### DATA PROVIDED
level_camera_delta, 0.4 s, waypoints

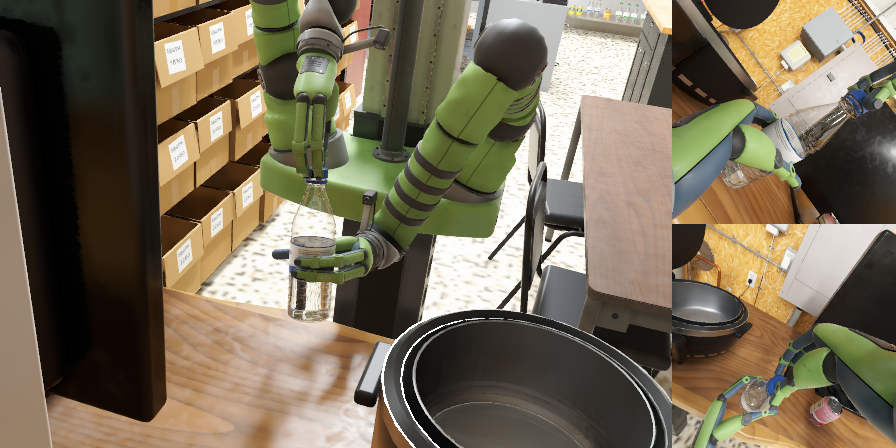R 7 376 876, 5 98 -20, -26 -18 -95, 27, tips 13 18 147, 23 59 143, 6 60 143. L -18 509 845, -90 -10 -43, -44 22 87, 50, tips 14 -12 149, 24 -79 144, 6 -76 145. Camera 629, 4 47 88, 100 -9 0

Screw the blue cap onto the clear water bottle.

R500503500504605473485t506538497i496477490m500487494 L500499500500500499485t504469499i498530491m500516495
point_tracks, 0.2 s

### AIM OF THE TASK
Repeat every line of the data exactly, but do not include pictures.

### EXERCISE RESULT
level_camera_delta, 0.4 s, waypoints

R 7 376 876, 5 98 -20, -26 -18 -95, 27, tips 13 18 147, 23 59 143, 6 60 143. L -18 509 845, -90 -10 -43, -44 22 87, 50, tips 14 -12 149, 24 -79 144, 6 -76 145. Camera 629, 4 47 88, 100 -9 0

Screw the blue cap onto the clear water bottle.

R500503500504605473485t506538497i496477490m500487494 L500499500500500499485t504469499i498530491m500516495
point_tracks, 0.2 s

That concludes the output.